The third meeting reviews the second quarter's internal-audit report and any interim work on IFC. The committee asks the same questions as in Q2, plus:
- How is the IFC review tracking against the annual timeline? The IFC review should be at the design-effectiveness phase by Q3.
- Are there design gaps that require remediation before year-end? Design gaps cannot be remediated by retesting; they require control redesign, which takes time.
- Status of prior-period high-significance findings - any beyond target dates?
5. Q4: annual IFC, statutory audit interface.
The fourth meeting is the busiest. It covers:
- The annual IFC opinion preparation. The IA function presents the IFC testing results; the committee asks whether any deficiency requires classification as a significant deficiency or material weakness.
- The interaction with the statutory auditor. The committee meets the statutory auditor without management present, and asks specifically about any disagreements with management, scope limitations, or concerns about the control environment.
- The board's IFC representation. The committee reviews the draft IFC representation that will go into the board's report, and ensures it is consistent with the IA testing and the statutory auditor's opinion.
- The next year's IA plan (preliminary). The committee asks the IA function what they have already identified as emerging risks for the next cycle.
6. The three questions every meeting.
Regardless of what is on the agenda, three questions belong in every audit-committee meeting:
"What did internal audit find this quarter that surprised you?"
The answer should not be "nothing". An IA function that surprises no-one is either not looking hard enough or is not telling the committee everything.
"Which open findings worry you most, and why?"
The committee should hear the IA function's judgement, not just the status of the register. The findings that worry an experienced auditor are not always the ones with the highest financial impact.
"Where does management push back on your findings, and how is that being resolved?"

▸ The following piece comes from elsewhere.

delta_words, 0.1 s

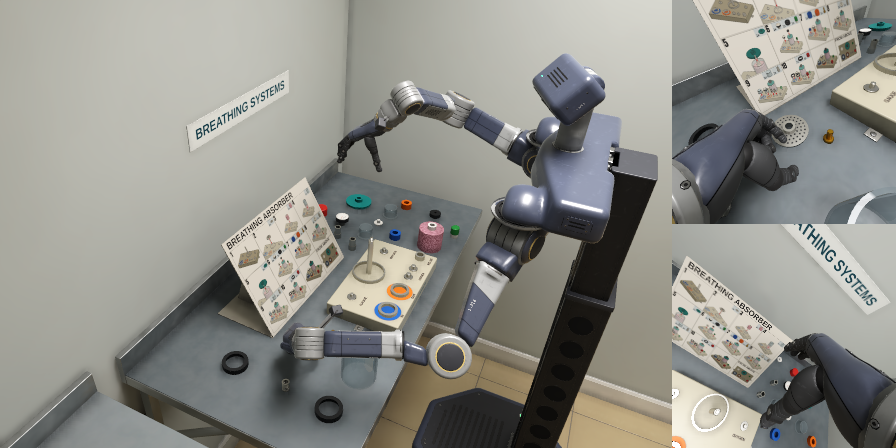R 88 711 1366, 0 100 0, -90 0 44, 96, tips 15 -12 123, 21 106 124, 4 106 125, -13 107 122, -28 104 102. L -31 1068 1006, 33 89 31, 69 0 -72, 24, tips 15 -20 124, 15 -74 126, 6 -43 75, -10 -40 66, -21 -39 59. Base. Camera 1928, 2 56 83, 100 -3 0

Productive disagreement is healthy. Persistent disagreement is a signal. The committee's job is to know which is which.
Frequently asked
How often should the audit committee meet?
The Companies Act, 2013 prescribes a minimum of four meetings a year for listed and prescribed companies, with not more than four months between meetings. In practice, the cadence aligns with the quarterly results, with additional meetings called as needed for the annual IFC review or for specific events.
Should the internal auditor have direct access to the audit committee chair?
Yes. The internal auditor reports functionally to the audit committee; an open, direct channel to the committee chair (outside formal meetings) is essential and is normally formalised in the IA charter.
What is the audit committee's role in approving the IA firm appointment?
The audit committee recommends the appointment, reappointment, terms and remuneration of the internal auditor to the board. This includes formally approving any change of IA firm and the rotation of the lead engagement partner where applicable.
How does the audit committee handle a finding management rejects?
First, hear both sides. Second, if the disagreement involves a matter of judgement (e.g. classification of an item), the committee may accept either position with reasoning recorded. Third, if the disagreement involves a question of fact (e.g. whether a control exists), the committee may direct further work to resolve the factual question.
What is the role of the audit committee in fraud reporting?
Section 143(12) of the Companies Act, 2013 requires the statutory auditor to report any fraud above the prescribed threshold to the central government, and below the threshold to the audit committee. The audit committee should have a documented protocol for receiving and acting on such reports, including from internal sources, the IA function, and whistleblower channels.